Generally, I fancy his pleasure in poetry was not great, and I do not believe he cared much for the conventionally accepted masterpieces of literature. He liked to find out good things and great things for himself; sometimes he would discover these in a masterpiece new to him alone, and then, if you brought his ignorance home to him, he enjoyed it, and enjoyed it the more the more you rubbed it in.

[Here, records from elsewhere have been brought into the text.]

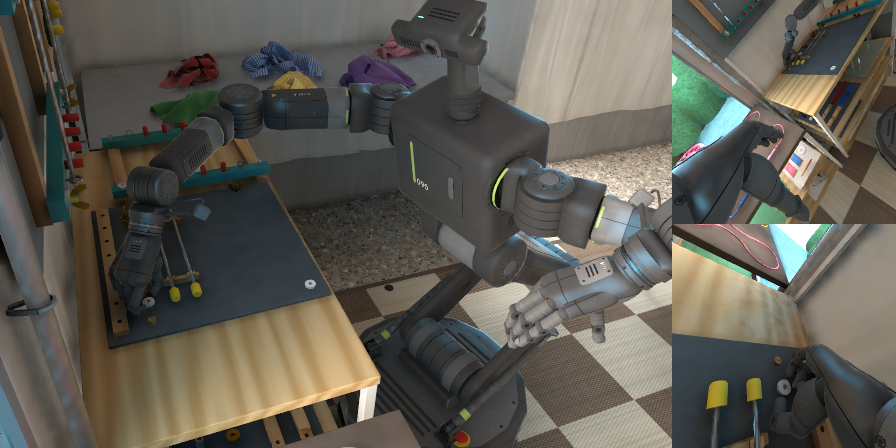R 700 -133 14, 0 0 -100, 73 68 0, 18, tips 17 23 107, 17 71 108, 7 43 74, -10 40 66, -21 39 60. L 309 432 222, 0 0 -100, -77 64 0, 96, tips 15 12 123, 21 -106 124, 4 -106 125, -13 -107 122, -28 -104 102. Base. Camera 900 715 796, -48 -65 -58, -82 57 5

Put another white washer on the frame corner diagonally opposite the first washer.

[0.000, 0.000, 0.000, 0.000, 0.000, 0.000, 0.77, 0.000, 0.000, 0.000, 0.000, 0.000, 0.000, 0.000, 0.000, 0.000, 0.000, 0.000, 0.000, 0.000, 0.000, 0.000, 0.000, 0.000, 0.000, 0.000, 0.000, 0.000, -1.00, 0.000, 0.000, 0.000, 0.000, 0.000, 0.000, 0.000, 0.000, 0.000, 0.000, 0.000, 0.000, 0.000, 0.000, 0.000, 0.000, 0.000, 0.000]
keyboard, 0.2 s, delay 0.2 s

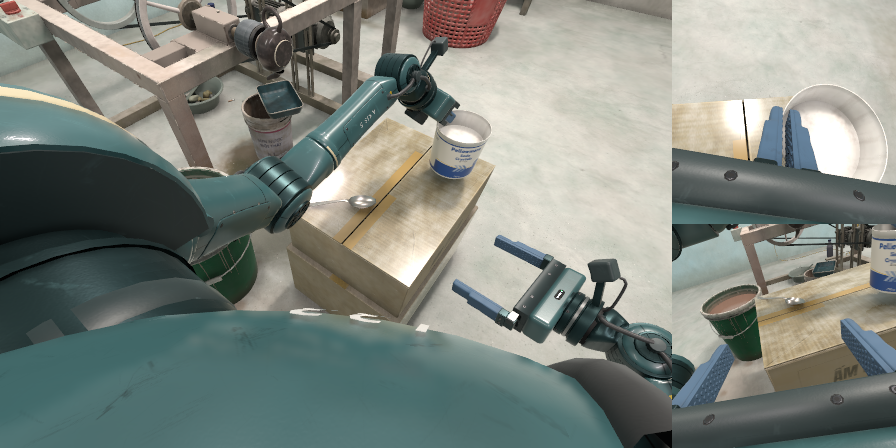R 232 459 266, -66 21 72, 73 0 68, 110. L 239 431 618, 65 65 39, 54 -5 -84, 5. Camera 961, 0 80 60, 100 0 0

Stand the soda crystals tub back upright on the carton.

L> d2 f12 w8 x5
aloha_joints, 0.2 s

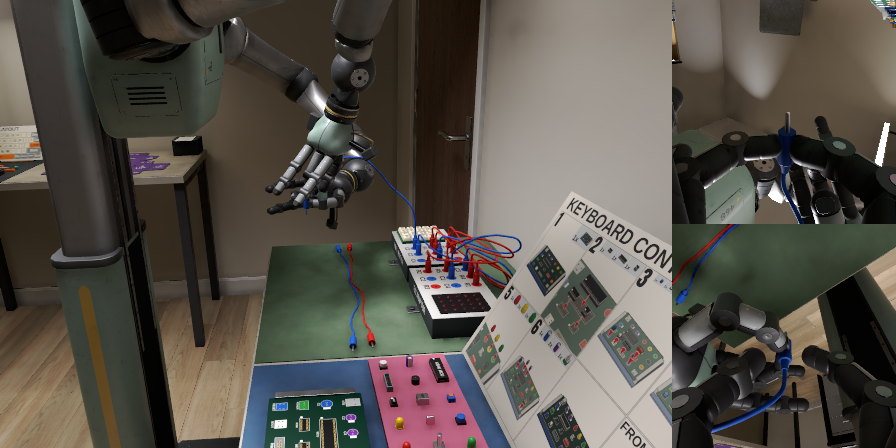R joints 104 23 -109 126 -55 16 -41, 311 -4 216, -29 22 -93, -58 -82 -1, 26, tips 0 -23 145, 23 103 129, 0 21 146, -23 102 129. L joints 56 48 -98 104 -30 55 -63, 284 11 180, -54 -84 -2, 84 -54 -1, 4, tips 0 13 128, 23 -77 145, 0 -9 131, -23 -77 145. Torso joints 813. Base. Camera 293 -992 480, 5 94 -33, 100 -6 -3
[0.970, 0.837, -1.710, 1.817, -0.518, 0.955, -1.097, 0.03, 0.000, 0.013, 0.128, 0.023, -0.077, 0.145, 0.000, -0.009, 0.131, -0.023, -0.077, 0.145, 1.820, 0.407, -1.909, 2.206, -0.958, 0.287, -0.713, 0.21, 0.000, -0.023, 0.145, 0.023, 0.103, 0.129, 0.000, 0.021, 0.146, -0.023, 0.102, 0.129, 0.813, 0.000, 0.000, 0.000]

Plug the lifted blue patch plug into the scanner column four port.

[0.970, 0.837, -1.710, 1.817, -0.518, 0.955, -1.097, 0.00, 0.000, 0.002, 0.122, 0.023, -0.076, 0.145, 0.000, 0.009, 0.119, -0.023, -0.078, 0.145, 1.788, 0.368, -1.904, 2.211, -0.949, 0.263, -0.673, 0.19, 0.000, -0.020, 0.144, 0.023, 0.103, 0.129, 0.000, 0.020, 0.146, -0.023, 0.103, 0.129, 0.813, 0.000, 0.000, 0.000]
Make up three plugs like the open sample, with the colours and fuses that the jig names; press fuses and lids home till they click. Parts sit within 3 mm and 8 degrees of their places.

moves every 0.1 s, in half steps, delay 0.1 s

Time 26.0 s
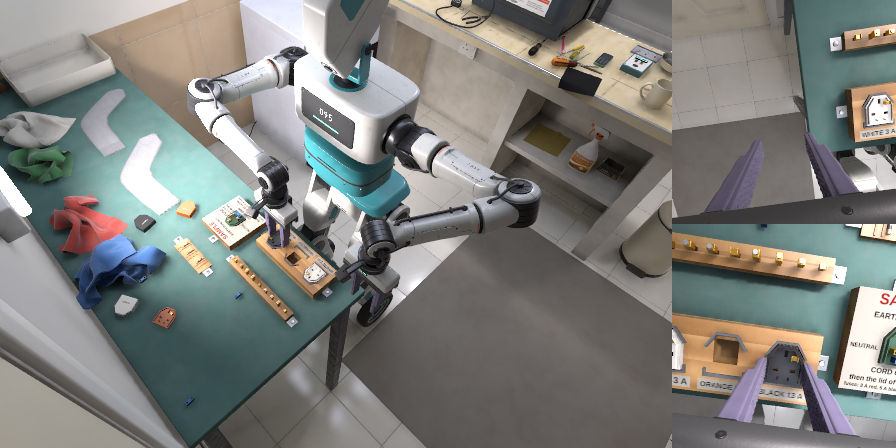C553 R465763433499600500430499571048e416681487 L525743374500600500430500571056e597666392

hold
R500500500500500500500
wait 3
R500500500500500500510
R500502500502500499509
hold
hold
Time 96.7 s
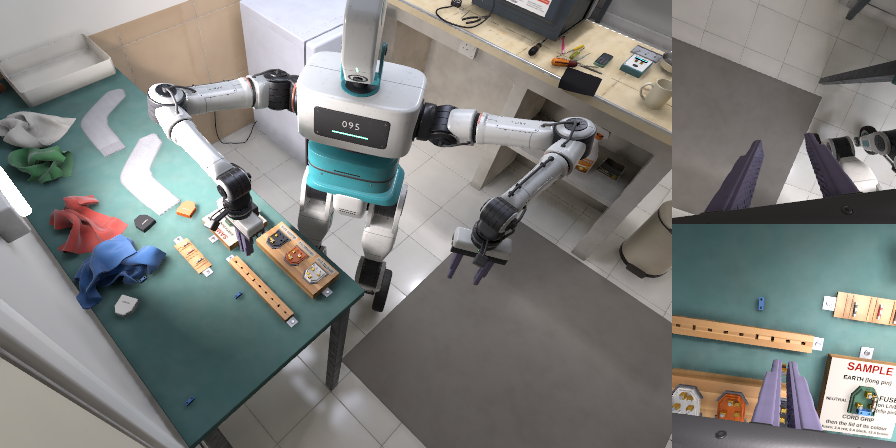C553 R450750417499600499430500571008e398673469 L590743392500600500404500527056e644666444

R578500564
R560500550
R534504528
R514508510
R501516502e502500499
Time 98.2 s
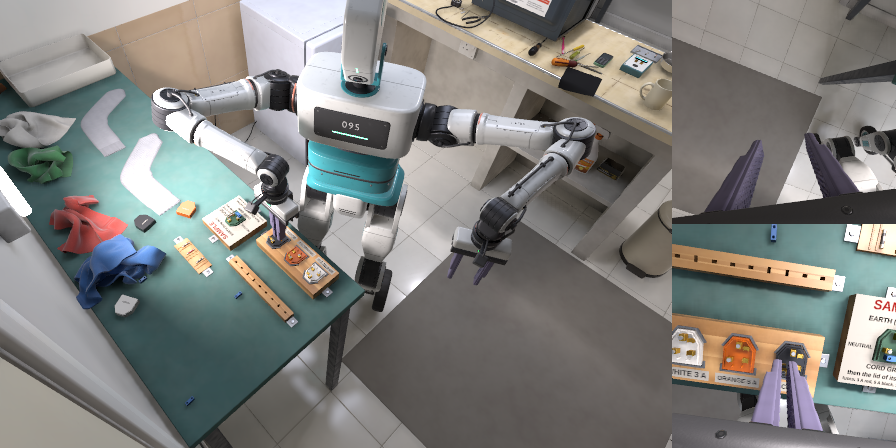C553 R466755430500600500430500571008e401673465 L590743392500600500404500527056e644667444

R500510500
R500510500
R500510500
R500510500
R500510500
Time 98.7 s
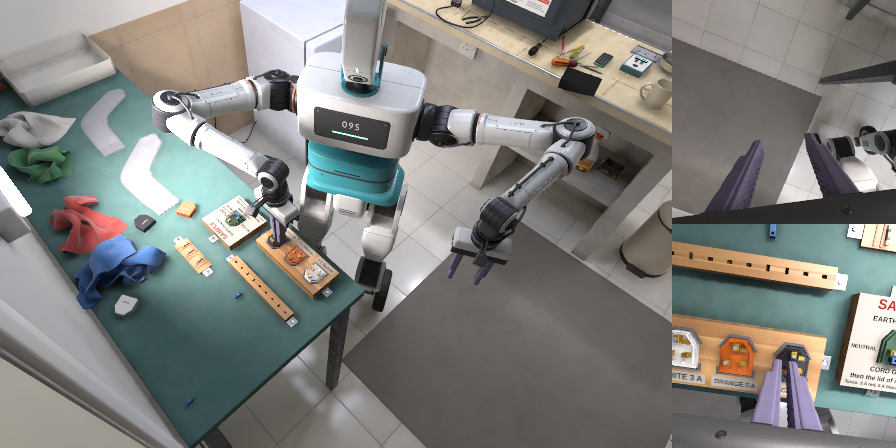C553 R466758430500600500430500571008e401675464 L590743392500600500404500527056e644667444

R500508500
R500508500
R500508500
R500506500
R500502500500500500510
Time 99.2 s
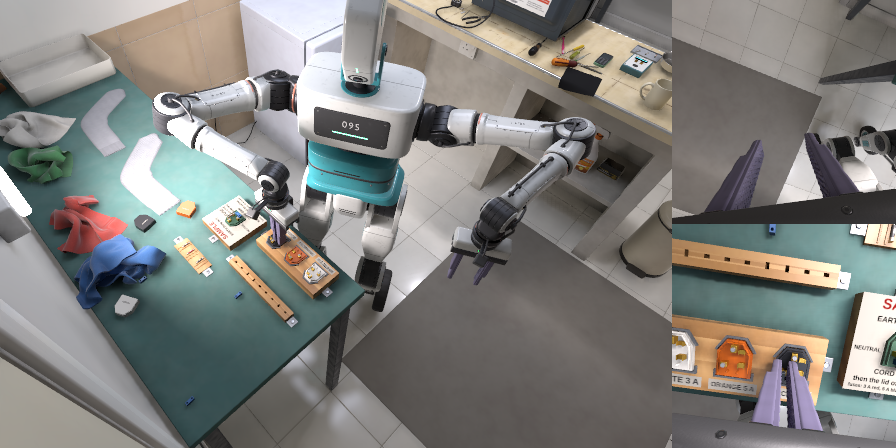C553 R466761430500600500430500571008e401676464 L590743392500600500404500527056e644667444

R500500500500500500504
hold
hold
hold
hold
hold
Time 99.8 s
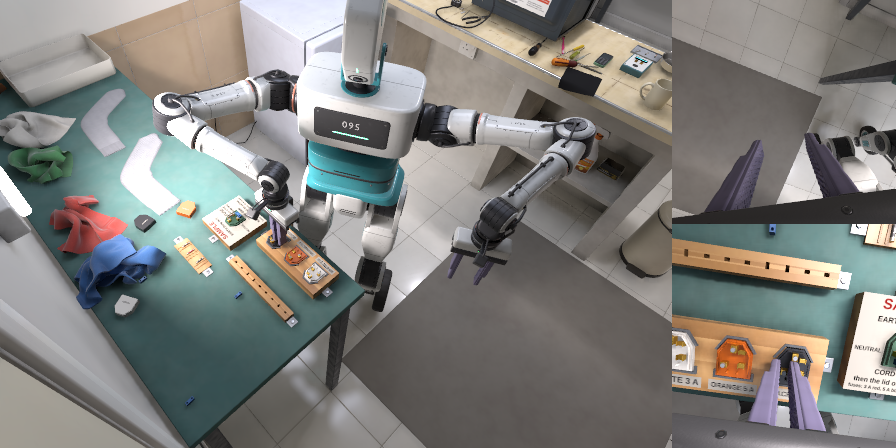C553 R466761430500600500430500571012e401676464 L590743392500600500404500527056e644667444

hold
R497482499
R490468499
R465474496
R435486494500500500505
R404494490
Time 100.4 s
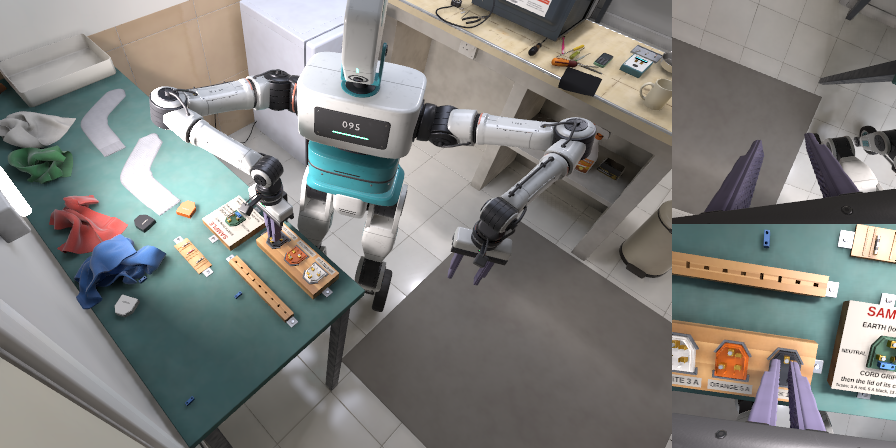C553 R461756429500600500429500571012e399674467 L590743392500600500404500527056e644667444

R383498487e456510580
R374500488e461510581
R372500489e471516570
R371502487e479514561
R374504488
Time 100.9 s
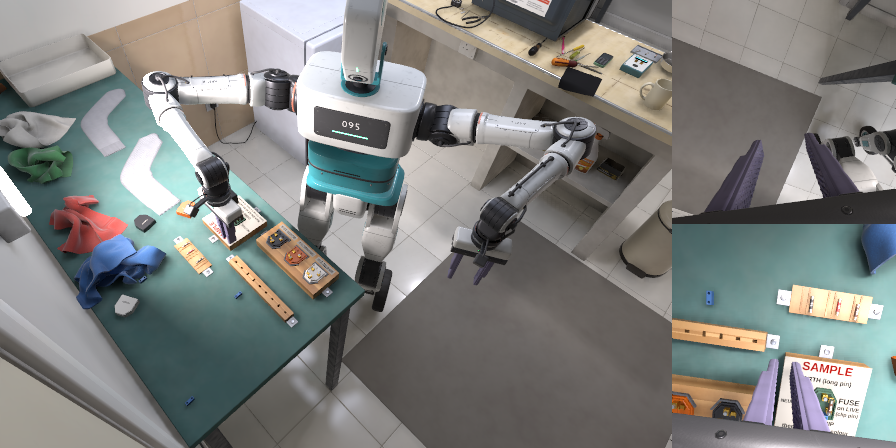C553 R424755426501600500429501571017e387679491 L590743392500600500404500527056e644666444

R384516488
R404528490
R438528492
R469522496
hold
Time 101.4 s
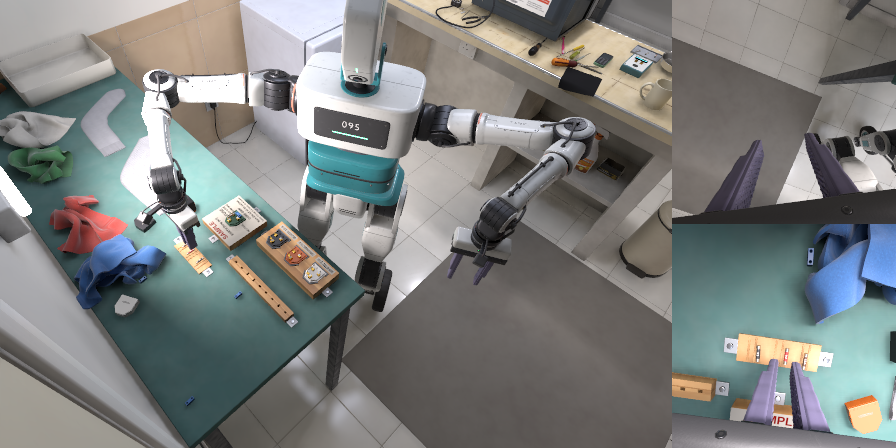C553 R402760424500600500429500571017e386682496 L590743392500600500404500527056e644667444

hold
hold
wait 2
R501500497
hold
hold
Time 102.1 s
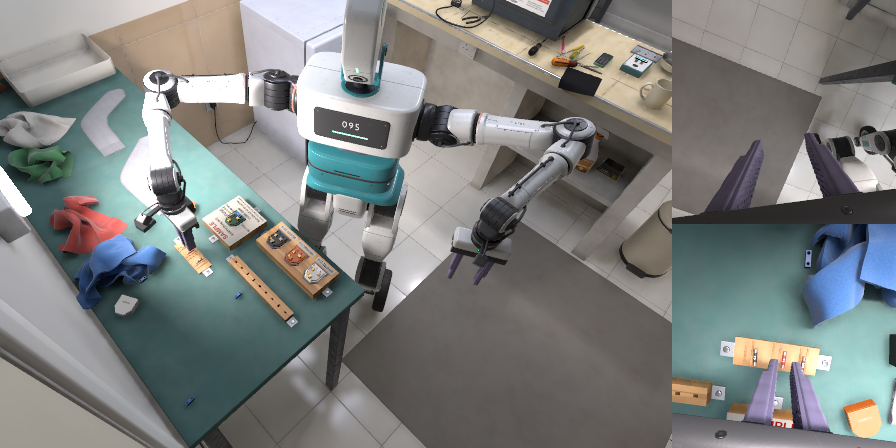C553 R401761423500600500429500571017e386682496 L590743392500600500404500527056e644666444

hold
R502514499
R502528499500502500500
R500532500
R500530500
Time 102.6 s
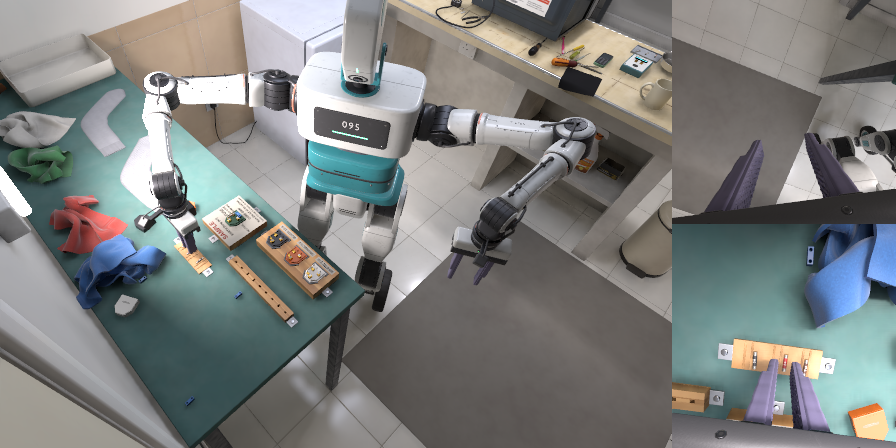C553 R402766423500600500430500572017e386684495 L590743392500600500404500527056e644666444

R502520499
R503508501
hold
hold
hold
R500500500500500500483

Of all the literary men I have known he was the most unliterary in his make and manner. I do not know whether he had any acquaintance with Latin, but I believe not the least; German he knew pretty well, and Italian enough late in life to have fun with it; but he used English in all its alien derivations as if it were native to his own air, as if it had come up out of American, out of Missourian ground. His style was what we know, for good and for bad, but his manner, if I may difference the two, was as entirely his own as if no one had ever written before. I have noted before this how he was not enslaved to the consecutiveness in writing which the rest of us try to keep chained to. That is, he wrote as he thought, and as all men think, without sequence, without an eye to what went before or should come after. If something beyond or beside what he was saying occurred to him, he invited it into his page, and made it as much at home there as the nature of it would suffer him. Then, when he was through with the welcoming of this casual and unexpected guest, he would go back to the company he was entertaining, and keep on with what he had been talking about. He observed this manner in the construction of his sentences, and the arrangement of his chapters, and the ordering or disordering of his compilations.--[Nowhere is this characteristic better found than in Twain's 'Autobiography,' it was not a "style" it was unselfconscious thought D.W.]--I helped him with a Library of Humor, which he once edited, and when I had done my work according to tradition, with authors, times, and topics carefully studied in due sequence, he tore it all apart, and "chucked" the pieces in wherever the fancy, for them took him at the moment. He was right: we were not making a text-book, but a book for the pleasure rather than the instruction of the reader, and he did not see why the principle on which he built his travels and reminiscences and tales and novels should not apply to it; and I do not now see, either, though at the time it confounded me. On minor points he was, beyond any author I have known, without favorite phrases or pet words. He utterly despised the avoidance of repetitions out of fear of tautology. If a word served his turn better than a substitute, he would use it as many times in a page as he chose.